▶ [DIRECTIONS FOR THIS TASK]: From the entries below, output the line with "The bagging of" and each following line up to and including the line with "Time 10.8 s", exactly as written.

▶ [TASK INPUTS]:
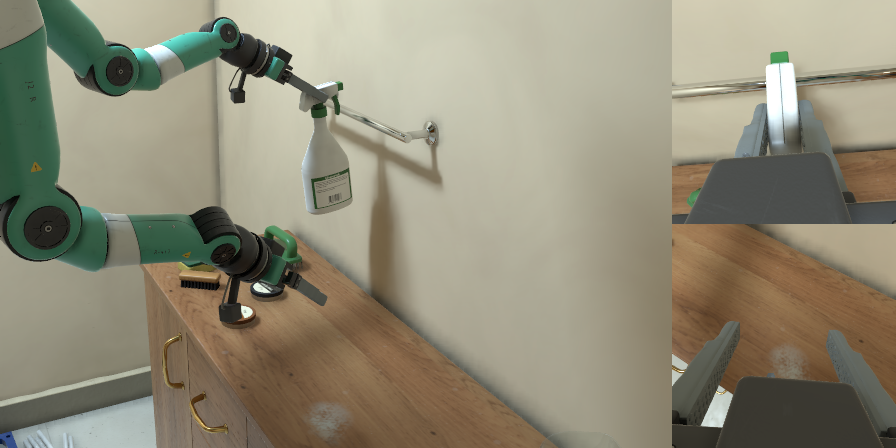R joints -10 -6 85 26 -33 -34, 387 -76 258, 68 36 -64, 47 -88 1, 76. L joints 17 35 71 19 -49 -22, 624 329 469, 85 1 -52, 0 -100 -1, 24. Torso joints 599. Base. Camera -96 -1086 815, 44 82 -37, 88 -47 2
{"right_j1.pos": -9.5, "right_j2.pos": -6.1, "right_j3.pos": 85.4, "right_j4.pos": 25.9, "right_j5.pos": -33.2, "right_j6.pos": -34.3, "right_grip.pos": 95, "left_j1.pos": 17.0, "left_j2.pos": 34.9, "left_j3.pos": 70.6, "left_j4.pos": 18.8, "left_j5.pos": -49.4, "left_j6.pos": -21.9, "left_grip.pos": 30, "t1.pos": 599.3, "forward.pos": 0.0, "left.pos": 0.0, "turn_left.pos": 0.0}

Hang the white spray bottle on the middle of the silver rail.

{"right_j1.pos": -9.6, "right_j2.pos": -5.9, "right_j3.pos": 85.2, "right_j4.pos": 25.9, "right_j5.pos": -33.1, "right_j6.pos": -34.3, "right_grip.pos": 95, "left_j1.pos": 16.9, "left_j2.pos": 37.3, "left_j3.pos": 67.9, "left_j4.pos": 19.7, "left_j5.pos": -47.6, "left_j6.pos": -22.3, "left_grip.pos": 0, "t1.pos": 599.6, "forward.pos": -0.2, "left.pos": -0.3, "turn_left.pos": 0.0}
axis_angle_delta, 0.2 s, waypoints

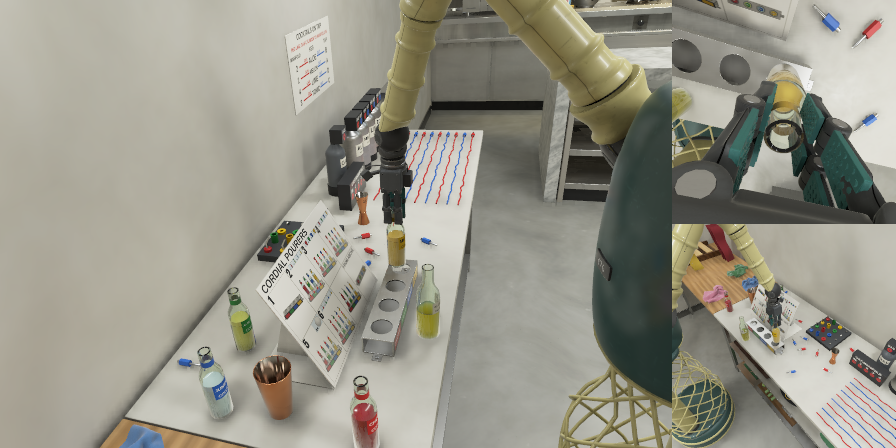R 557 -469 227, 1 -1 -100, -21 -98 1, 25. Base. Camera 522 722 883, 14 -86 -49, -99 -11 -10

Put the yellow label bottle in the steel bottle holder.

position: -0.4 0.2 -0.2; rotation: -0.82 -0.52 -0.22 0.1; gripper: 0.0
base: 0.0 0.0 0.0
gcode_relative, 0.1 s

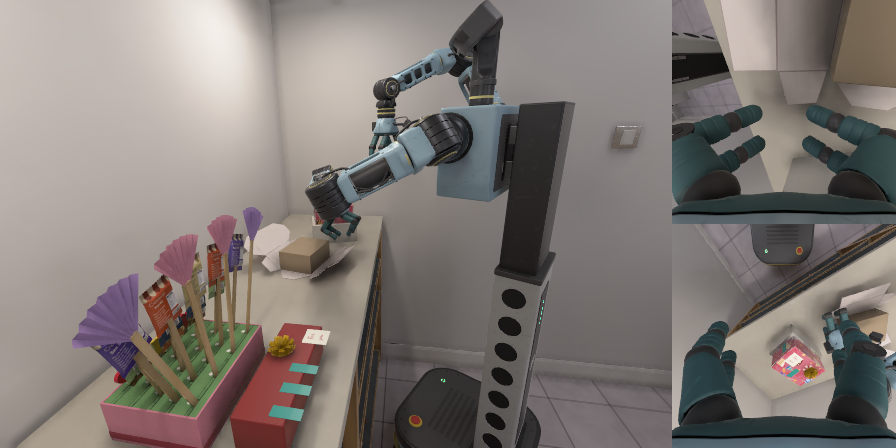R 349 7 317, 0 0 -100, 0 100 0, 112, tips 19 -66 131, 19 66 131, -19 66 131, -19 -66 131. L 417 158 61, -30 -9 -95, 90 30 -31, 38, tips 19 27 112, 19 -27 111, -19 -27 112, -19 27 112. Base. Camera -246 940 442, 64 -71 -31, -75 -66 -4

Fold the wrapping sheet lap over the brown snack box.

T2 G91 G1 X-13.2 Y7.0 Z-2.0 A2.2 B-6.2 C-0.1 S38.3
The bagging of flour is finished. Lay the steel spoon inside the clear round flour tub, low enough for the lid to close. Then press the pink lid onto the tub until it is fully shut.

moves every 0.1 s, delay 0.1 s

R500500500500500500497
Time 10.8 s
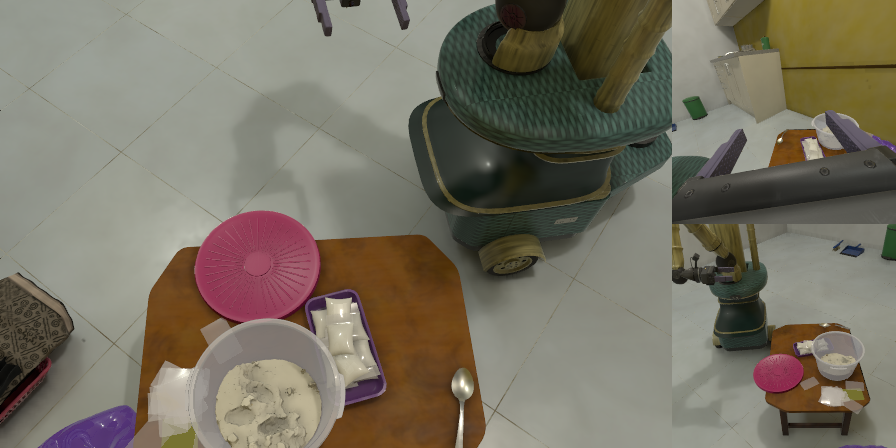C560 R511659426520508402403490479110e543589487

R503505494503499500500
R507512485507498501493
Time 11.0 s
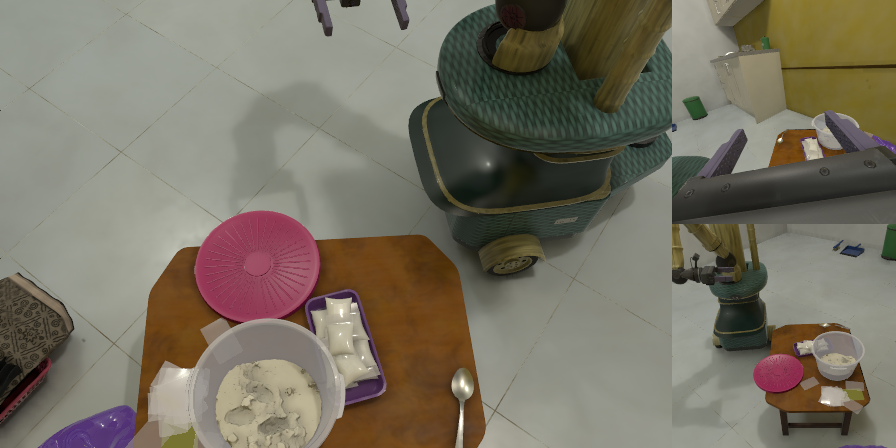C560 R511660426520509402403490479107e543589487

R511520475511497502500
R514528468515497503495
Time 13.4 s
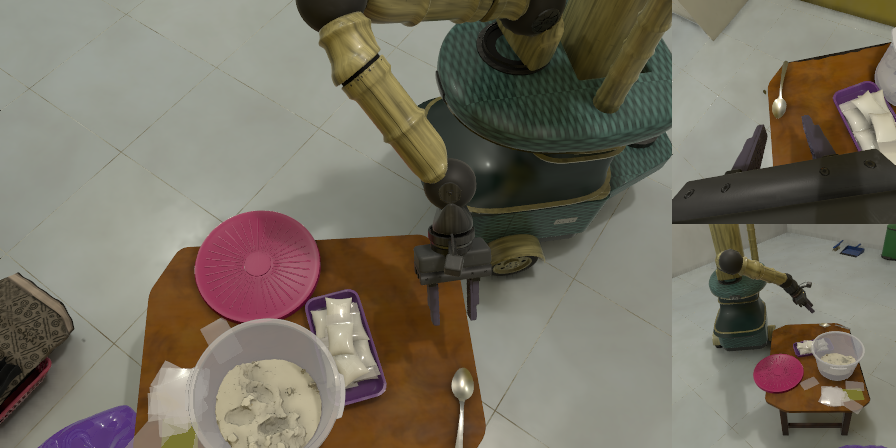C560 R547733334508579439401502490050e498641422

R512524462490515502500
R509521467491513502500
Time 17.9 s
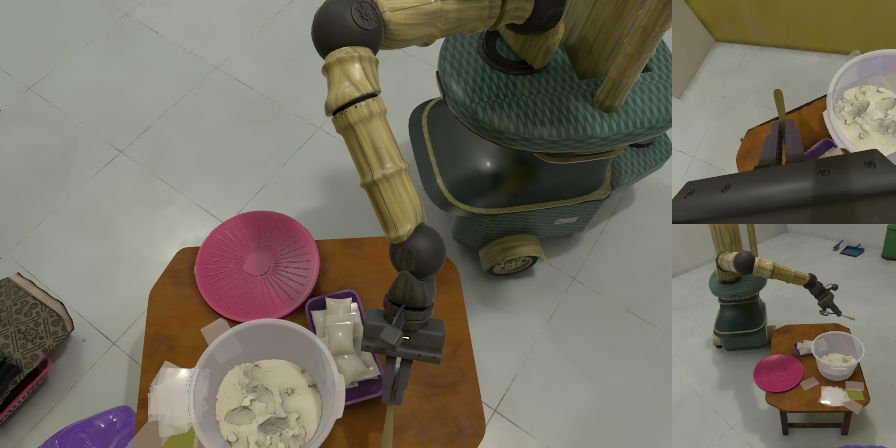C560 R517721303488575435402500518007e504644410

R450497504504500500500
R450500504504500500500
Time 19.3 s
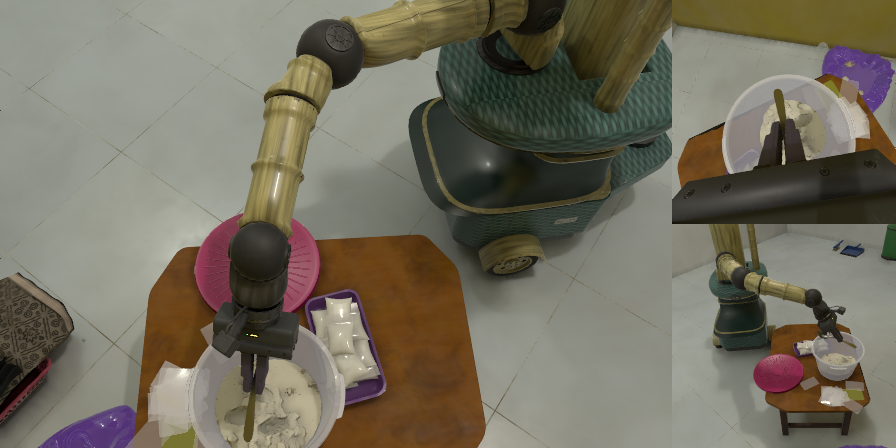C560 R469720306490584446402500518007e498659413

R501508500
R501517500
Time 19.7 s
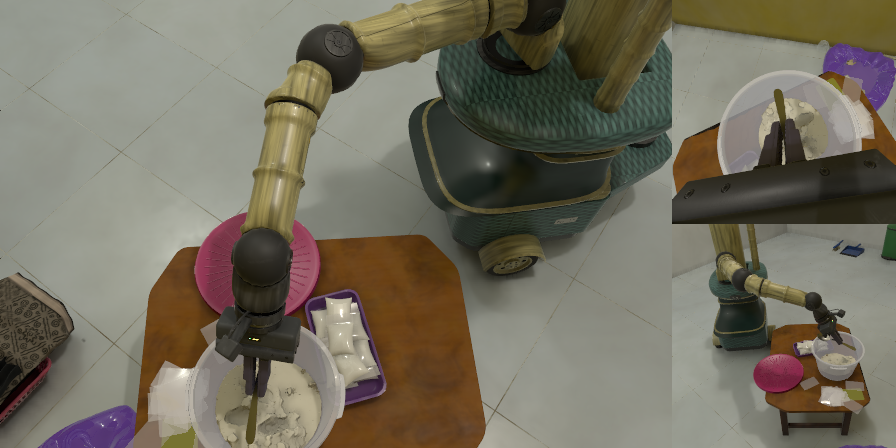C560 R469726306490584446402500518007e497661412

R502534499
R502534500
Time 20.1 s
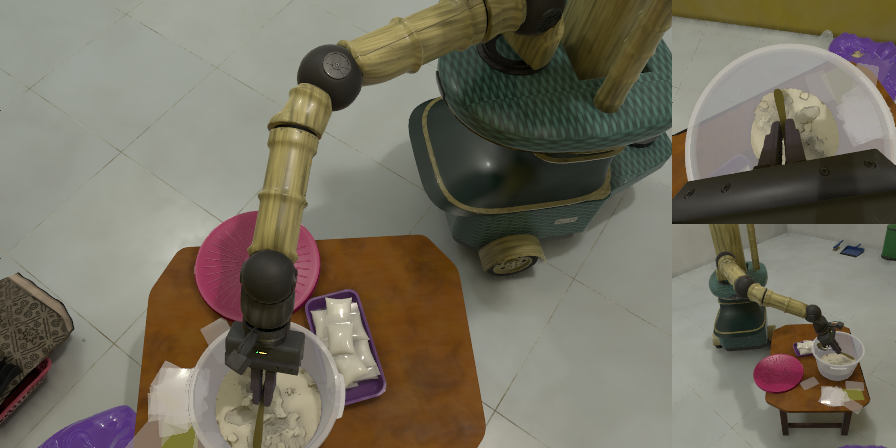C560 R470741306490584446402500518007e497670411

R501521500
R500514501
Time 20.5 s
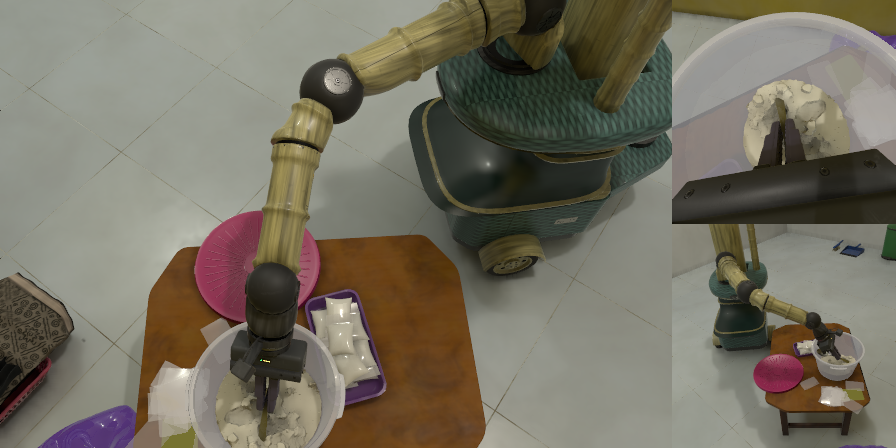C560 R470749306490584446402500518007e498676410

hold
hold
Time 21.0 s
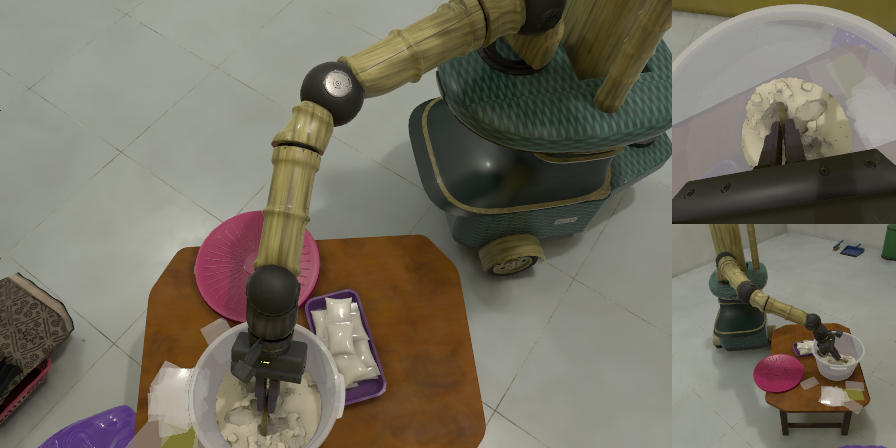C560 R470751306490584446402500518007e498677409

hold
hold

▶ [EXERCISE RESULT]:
The bagging of flour is finished. Lay the steel spoon inside the clear round flour tub, low enough for the lid to close. Then press the pink lid onto the tub until it is fully shut.

moves every 0.1 s, delay 0.1 s

R500500500500500500497
Time 10.8 s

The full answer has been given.